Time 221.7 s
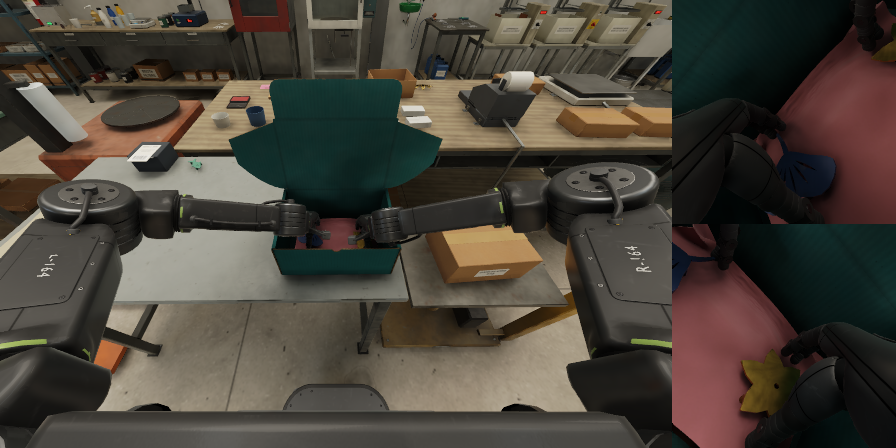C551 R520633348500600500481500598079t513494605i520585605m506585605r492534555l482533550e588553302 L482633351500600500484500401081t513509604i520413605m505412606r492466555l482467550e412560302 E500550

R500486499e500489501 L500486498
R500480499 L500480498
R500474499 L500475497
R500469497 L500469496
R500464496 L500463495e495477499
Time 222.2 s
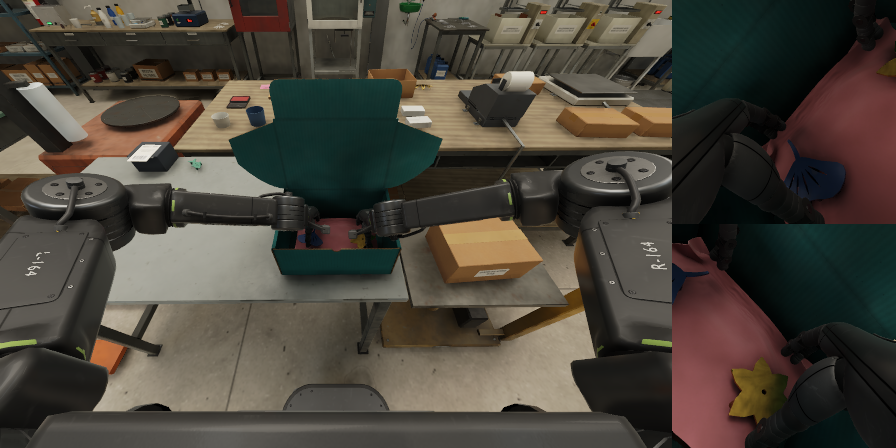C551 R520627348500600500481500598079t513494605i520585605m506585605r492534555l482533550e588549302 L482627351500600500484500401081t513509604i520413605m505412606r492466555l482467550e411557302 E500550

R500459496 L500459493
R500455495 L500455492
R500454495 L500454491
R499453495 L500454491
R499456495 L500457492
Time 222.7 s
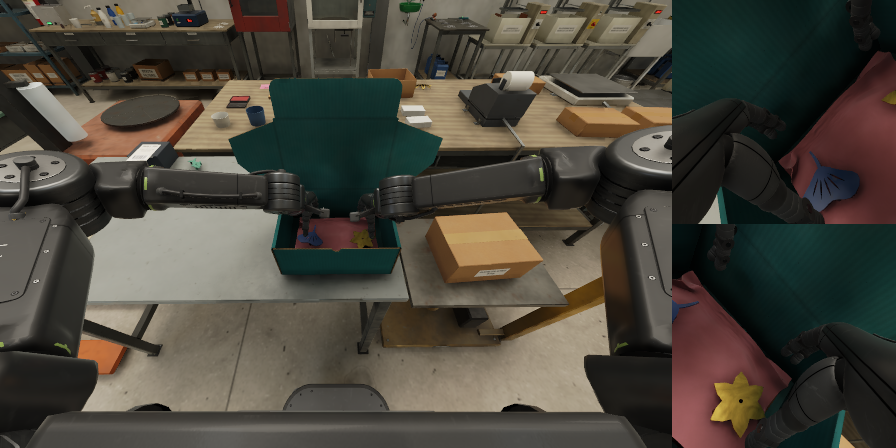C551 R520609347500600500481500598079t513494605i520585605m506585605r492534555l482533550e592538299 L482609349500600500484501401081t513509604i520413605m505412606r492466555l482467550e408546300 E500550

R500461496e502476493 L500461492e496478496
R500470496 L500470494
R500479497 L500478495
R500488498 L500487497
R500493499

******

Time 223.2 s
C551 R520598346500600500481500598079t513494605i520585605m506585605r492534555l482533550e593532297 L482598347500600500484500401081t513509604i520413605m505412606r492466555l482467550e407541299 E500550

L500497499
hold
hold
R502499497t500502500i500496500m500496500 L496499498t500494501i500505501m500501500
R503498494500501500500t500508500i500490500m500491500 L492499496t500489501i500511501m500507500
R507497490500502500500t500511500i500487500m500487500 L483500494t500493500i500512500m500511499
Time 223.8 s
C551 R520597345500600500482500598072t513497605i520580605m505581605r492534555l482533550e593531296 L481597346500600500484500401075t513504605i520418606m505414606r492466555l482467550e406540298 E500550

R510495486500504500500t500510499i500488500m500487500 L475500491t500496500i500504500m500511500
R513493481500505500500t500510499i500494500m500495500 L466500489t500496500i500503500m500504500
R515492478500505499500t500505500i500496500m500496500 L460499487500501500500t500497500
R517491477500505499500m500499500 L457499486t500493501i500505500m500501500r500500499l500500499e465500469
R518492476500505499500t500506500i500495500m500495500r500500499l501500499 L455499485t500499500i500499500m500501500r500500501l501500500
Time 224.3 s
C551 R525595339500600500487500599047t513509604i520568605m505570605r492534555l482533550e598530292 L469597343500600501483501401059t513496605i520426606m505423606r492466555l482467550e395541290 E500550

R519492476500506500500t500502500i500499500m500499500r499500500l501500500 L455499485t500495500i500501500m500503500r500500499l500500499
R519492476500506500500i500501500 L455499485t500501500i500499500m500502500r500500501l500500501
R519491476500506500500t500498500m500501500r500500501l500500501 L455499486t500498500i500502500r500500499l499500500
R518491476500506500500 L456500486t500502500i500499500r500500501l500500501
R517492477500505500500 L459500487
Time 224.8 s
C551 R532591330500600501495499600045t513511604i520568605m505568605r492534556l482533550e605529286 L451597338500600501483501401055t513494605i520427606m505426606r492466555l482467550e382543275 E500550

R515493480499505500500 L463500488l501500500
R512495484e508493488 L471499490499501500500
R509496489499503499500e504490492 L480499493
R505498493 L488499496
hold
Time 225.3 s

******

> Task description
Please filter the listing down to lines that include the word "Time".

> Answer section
Time 221.7 s
Time 222.2 s
Time 222.7 s
Time 223.2 s
Time 223.8 s
Time 224.3 s
Time 224.8 s
Time 225.3 s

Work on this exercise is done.